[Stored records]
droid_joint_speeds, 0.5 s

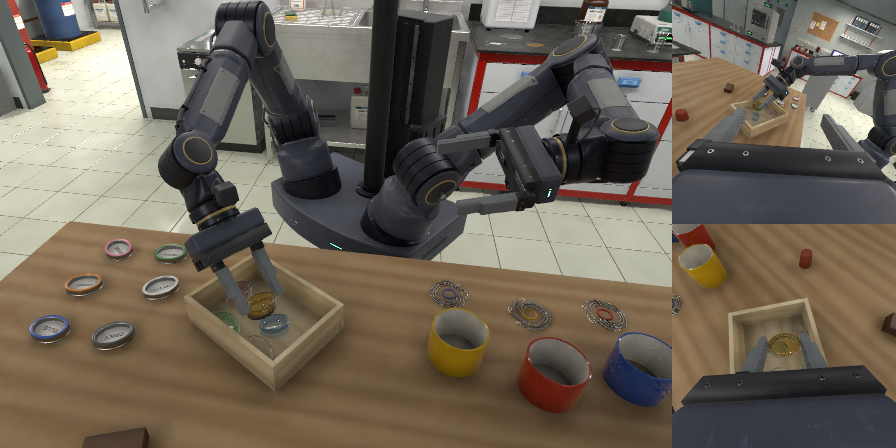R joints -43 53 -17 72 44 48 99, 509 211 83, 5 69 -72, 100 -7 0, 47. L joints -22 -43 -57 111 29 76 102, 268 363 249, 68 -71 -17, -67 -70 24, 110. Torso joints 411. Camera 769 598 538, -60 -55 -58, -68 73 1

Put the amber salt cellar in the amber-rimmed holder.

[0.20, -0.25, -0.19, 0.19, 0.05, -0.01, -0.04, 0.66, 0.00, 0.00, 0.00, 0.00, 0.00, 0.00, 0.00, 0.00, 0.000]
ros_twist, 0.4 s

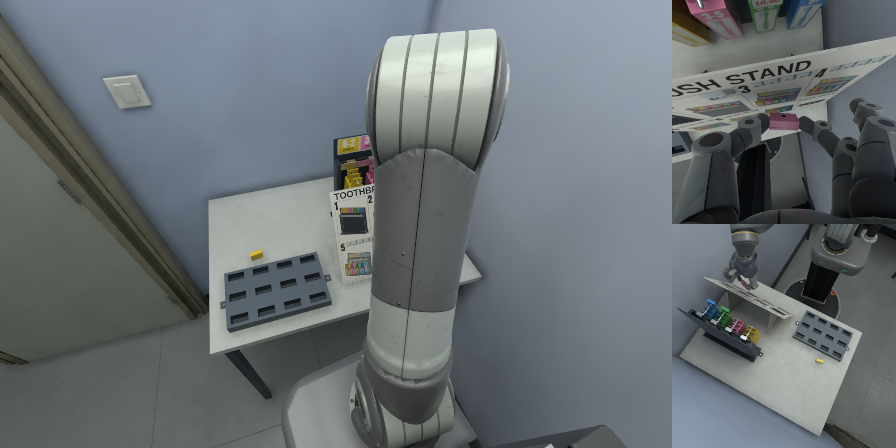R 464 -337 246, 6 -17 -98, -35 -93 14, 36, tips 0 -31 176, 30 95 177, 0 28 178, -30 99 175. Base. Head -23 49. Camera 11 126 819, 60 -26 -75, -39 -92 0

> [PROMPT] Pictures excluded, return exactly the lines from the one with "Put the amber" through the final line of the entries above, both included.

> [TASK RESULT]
Put the amber salt cellar in the amber-rimmed holder.

[0.20, -0.25, -0.19, 0.19, 0.05, -0.01, -0.04, 0.66, 0.00, 0.00, 0.00, 0.00, 0.00, 0.00, 0.00, 0.00, 0.000]
ros_twist, 0.4 s

R 464 -337 246, 6 -17 -98, -35 -93 14, 36, tips 0 -31 176, 30 95 177, 0 28 178, -30 99 175. Base. Head -23 49. Camera 11 126 819, 60 -26 -75, -39 -92 0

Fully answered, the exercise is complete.